Key Challenges to Overcome

Financial incentives are already placing immense pressure on technology organizations to bring generative AI tools to markets, and the value set of industry fundamentally differs from the values of the medical profession. This distinction may manifest in accelerating tools to market despite inadequate assessment and mitigation of bias, through undesirable tactics to maintain market domination at the expense of patient care, and diminution of the human aspects of care delivery.

Recommendations for Navigating Ethical and Equity Issues in Generative AI

For clinicians:

  • Insist on high standards of transparency and evidence for AI tools — including AI’s potential for bias (differential performance).

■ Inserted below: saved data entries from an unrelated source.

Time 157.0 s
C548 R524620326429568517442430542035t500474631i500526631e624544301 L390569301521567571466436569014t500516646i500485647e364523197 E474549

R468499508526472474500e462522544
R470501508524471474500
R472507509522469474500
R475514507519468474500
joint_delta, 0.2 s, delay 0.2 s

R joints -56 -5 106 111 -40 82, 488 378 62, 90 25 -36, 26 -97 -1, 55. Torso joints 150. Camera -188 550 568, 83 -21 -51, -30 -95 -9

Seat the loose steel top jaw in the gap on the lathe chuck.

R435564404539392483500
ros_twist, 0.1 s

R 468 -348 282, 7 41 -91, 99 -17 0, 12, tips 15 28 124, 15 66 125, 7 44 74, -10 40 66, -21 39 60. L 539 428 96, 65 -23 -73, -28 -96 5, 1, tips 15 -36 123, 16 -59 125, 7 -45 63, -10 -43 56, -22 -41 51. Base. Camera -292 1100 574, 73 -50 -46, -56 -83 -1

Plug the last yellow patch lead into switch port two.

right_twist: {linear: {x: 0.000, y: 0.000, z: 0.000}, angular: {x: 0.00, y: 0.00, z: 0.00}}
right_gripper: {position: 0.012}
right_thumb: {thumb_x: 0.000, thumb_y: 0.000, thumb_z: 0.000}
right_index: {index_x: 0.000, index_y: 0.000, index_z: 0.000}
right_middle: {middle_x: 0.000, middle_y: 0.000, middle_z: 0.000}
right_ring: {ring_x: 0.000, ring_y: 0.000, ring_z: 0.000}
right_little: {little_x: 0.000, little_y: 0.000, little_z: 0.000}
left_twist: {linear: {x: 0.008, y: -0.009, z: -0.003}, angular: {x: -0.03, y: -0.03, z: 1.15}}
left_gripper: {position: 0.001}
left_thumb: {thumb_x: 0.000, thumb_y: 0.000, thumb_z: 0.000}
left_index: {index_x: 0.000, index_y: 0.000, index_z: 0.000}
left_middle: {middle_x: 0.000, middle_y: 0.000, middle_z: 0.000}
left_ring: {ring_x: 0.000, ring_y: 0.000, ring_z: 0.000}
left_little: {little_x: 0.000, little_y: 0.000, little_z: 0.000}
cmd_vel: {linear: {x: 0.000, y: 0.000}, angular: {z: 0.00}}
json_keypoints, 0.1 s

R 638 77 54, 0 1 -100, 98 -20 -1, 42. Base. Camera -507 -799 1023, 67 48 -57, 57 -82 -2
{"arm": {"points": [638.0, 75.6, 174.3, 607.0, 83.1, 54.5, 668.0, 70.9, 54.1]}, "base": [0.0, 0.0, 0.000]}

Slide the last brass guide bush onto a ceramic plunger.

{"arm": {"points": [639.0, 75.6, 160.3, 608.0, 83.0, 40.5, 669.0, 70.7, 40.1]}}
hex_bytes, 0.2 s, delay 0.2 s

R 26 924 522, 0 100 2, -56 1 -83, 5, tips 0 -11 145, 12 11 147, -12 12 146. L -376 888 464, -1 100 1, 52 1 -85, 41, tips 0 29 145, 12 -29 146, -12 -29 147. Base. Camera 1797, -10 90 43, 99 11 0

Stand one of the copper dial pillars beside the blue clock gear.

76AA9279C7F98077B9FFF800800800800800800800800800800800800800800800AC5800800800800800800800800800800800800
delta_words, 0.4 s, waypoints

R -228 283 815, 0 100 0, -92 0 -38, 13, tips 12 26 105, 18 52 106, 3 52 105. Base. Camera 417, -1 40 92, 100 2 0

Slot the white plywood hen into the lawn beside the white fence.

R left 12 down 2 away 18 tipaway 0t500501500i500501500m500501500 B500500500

  • Do not use generative AI tools to make clinical decisions unless confident that you can justify those decisions to patients and peers.

For technologists:

  • Seek to address bias in generative AI performance through more representative training data, evaluation and mitigation of bias in outputs, and ongoing monitoring of performance.

  • Fund high-quality studies of generative AI performance in the form of both clinical trials and real-world outcomes evaluations.

  • Recognize that ethical standards differ between healthcare and business organizations and create internal systems of checks and balances to navigate tensions similar to other high-stakes engineering domains such as aerospace, nuclear energy, and automotive safety.

  • Approach the design of AI tools with the mindset that they should work to augment clinicians rather than clinicians augmenting generative AI.

  • Seek to understand the perspectives of patients and community organizations when assessing the equity impact of generative as these stakeholders are often able to surface important concerns early in the adoption process.

For healthcare organizations:

  • Demand diverse training data sets, transparency into performance, and equitable outcomes in order to promote fairness when using generative AI.

  • Ensure physicians maintain agency and ultimate decision-making authority, irrespective of generative AI recommendations.

  • Critically evaluate data on generative AI performance when making adoption decisions, recognizing that industry may have different incentives than healthcare organizations.

CONCLUSION

Generative AI will undoubtedly impact healthcare in ways both predictable and unpredictable, and there is tremendous promise for positive impact on care delivery, clinician and patient experience, equity, and cost of care. However, choices made in the near-term may have far-reaching consequences for the medical profession broadly and general internal medicine in particular. Embedded in these recommendations are key themes that can guide decisions across stakeholders: a focus on deploying this new technology to enhance rather than impede care, the need for rigorous evaluation and supporting institutional structures to guide generative AI development and implementation, and the recognition that the practice of medicine is, and must remain, a deeply human endeavor. This position statement serves as an important guidepost for all those exploring how generative AI tools may benefit medical practice while guarding against the potential pitfalls of implementing this new technology at scale.